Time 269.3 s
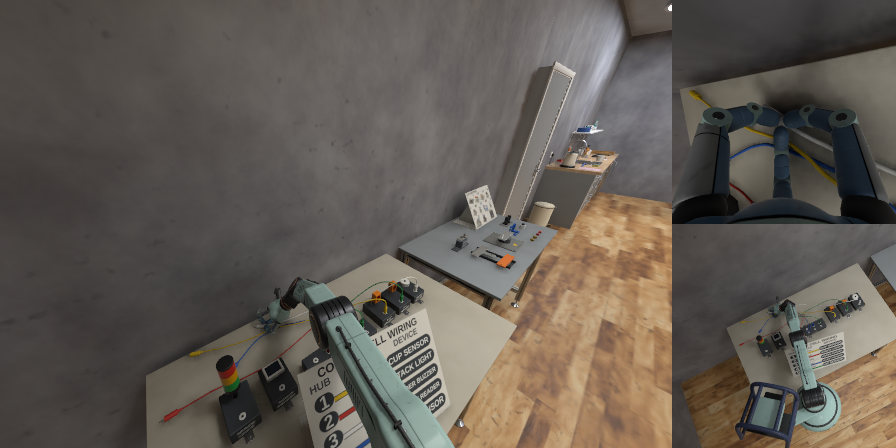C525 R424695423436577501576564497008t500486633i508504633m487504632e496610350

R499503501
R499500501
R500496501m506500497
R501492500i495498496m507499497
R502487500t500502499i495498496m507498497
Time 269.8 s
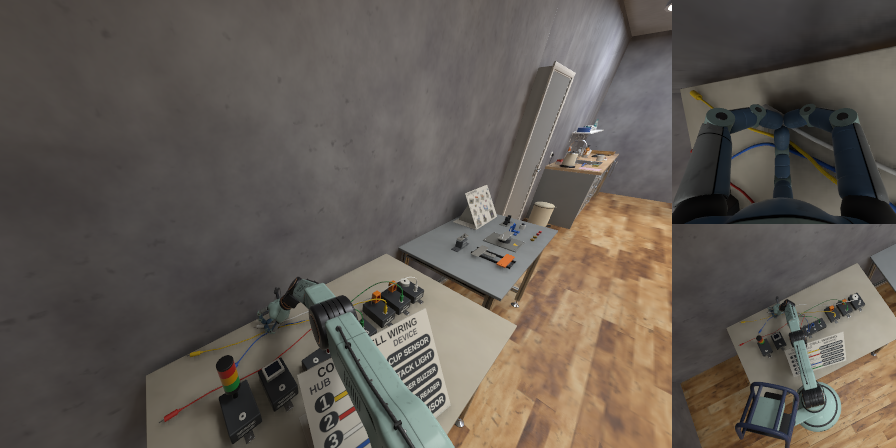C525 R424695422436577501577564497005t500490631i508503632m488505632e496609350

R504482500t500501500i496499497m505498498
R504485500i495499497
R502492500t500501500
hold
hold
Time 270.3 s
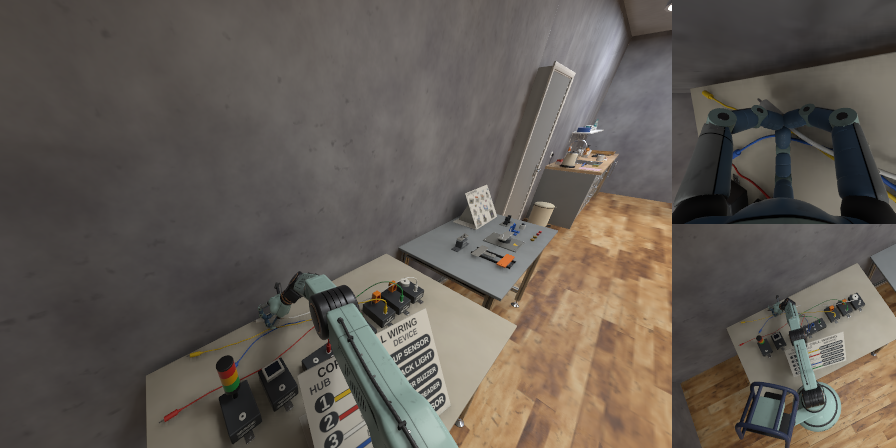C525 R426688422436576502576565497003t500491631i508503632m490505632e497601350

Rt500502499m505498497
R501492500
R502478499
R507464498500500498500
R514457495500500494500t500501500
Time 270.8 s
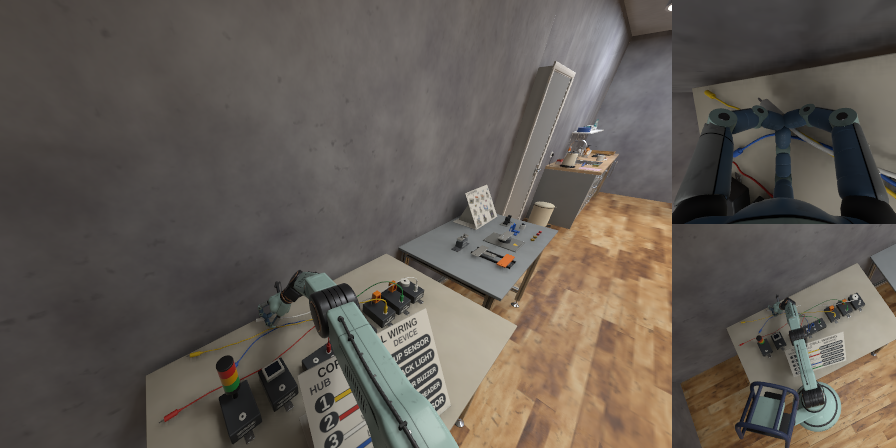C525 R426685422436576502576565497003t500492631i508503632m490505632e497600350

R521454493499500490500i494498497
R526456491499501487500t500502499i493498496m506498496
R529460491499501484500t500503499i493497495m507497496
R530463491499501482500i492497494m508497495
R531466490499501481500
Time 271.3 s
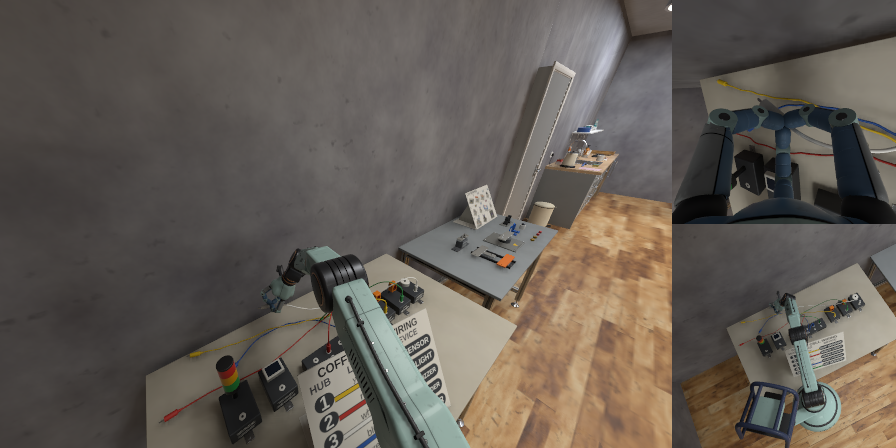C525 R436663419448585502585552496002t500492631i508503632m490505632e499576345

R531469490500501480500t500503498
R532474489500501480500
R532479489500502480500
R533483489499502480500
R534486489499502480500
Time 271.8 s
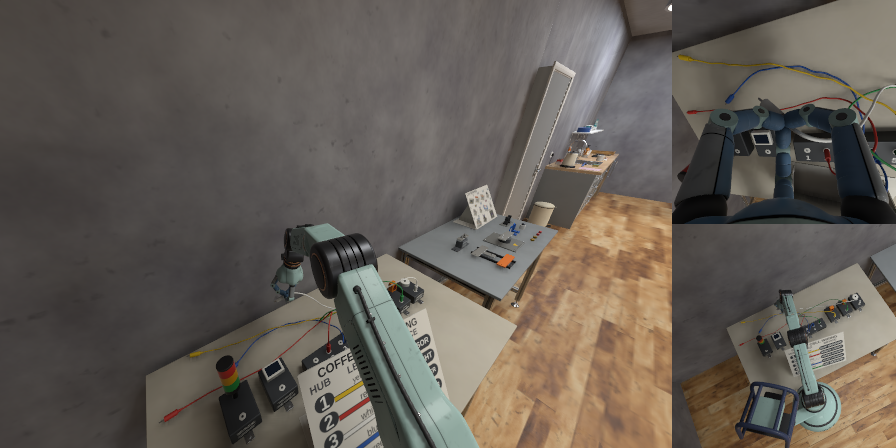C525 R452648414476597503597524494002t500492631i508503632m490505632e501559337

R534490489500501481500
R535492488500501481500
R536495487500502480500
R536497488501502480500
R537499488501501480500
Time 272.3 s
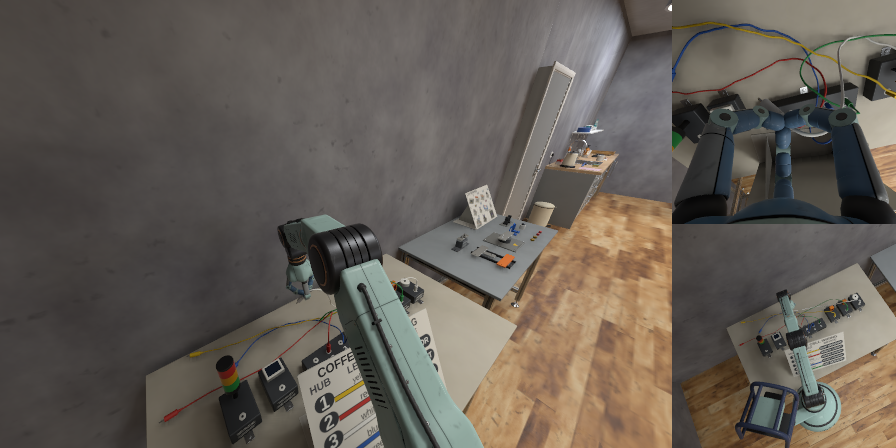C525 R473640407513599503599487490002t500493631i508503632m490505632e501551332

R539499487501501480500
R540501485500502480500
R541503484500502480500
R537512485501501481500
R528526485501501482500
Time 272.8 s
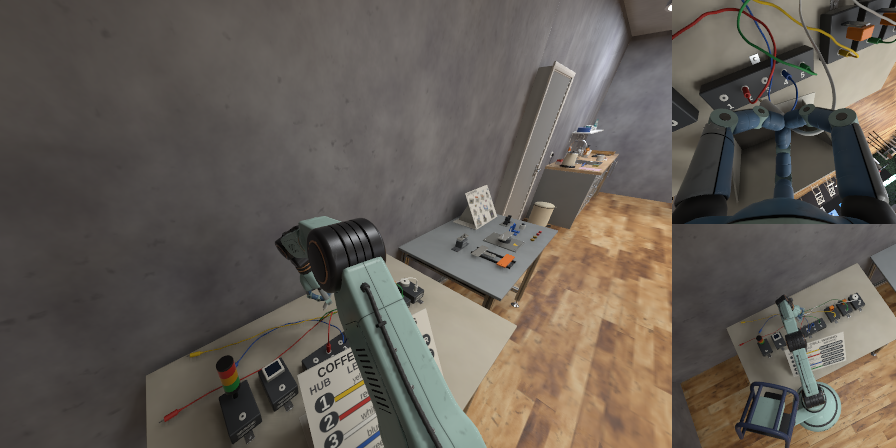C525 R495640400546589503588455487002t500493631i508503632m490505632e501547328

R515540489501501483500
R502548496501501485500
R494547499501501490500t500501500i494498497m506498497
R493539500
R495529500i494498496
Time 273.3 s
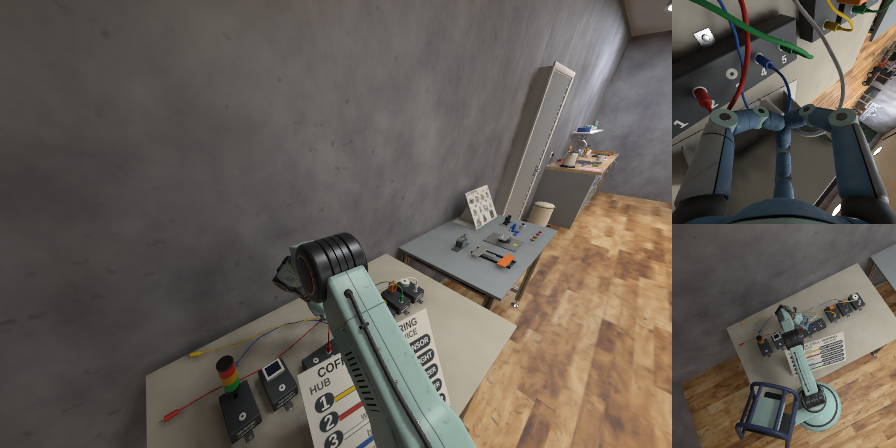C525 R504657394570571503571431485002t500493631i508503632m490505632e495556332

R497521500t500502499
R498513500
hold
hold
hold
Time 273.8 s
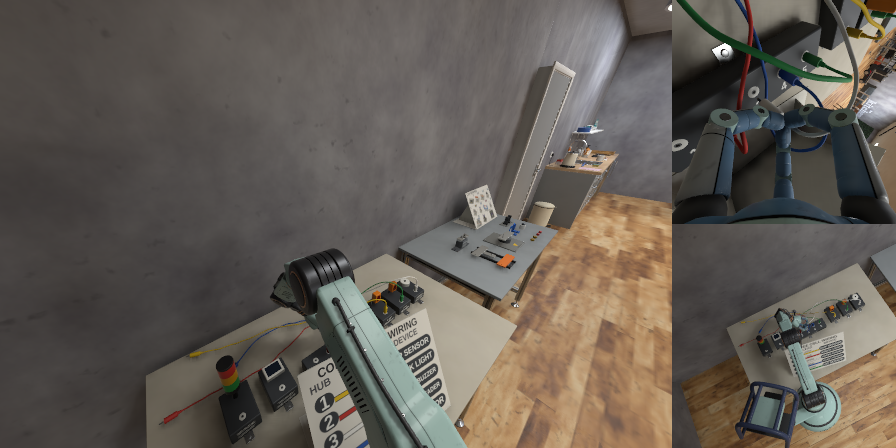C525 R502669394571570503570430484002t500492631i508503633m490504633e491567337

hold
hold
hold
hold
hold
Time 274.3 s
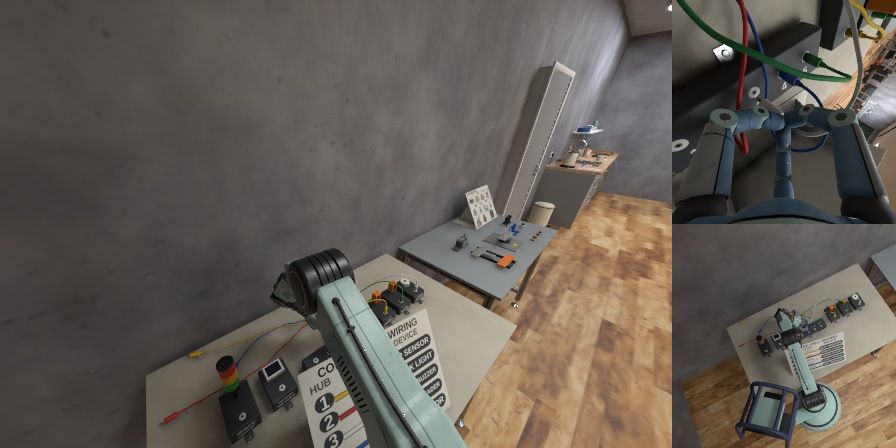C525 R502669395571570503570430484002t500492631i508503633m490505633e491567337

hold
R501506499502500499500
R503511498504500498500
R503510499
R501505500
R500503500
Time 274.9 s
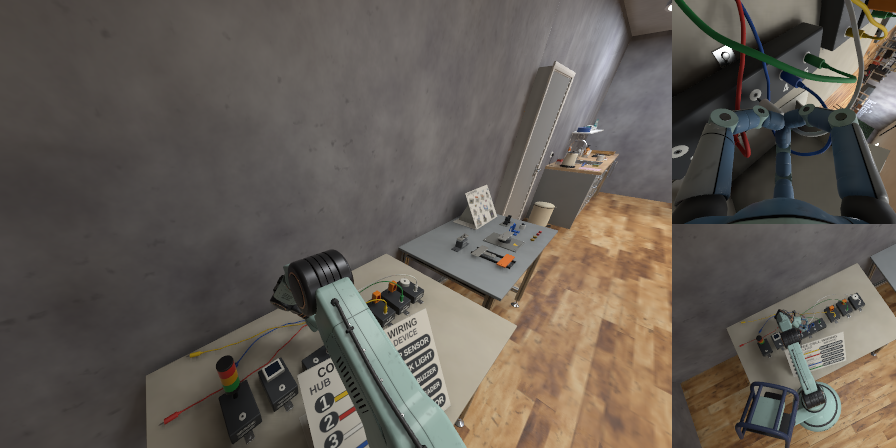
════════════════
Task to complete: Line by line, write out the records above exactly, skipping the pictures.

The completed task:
Time 269.3 s
C525 R424695423436577501576564497008t500486633i508504633m487504632e496610350

R499503501
R499500501
R500496501m506500497
R501492500i495498496m507499497
R502487500t500502499i495498496m507498497
Time 269.8 s
C525 R424695422436577501577564497005t500490631i508503632m488505632e496609350

R504482500t500501500i496499497m505498498
R504485500i495499497
R502492500t500501500
hold
hold
Time 270.3 s
C525 R426688422436576502576565497003t500491631i508503632m490505632e497601350

Rt500502499m505498497
R501492500
R502478499
R507464498500500498500
R514457495500500494500t500501500
Time 270.8 s
C525 R426685422436576502576565497003t500492631i508503632m490505632e497600350

R521454493499500490500i494498497
R526456491499501487500t500502499i493498496m506498496
R529460491499501484500t500503499i493497495m507497496
R530463491499501482500i492497494m508497495
R531466490499501481500
Time 271.3 s
C525 R436663419448585502585552496002t500492631i508503632m490505632e499576345

R531469490500501480500t500503498
R532474489500501480500
R532479489500502480500
R533483489499502480500
R534486489499502480500
Time 271.8 s
C525 R452648414476597503597524494002t500492631i508503632m490505632e501559337

R534490489500501481500
R535492488500501481500
R536495487500502480500
R536497488501502480500
R537499488501501480500
Time 272.3 s
C525 R473640407513599503599487490002t500493631i508503632m490505632e501551332

R539499487501501480500
R540501485500502480500
R541503484500502480500
R537512485501501481500
R528526485501501482500
Time 272.8 s
C525 R495640400546589503588455487002t500493631i508503632m490505632e501547328

R515540489501501483500
R502548496501501485500
R494547499501501490500t500501500i494498497m506498497
R493539500
R495529500i494498496
Time 273.3 s
C525 R504657394570571503571431485002t500493631i508503632m490505632e495556332

R497521500t500502499
R498513500
hold
hold
hold
Time 273.8 s
C525 R502669394571570503570430484002t500492631i508503633m490504633e491567337

hold
hold
hold
hold
hold
Time 274.3 s
C525 R502669395571570503570430484002t500492631i508503633m490505633e491567337

hold
R501506499502500499500
R503511498504500498500
R503510499
R501505500
R500503500
Time 274.9 s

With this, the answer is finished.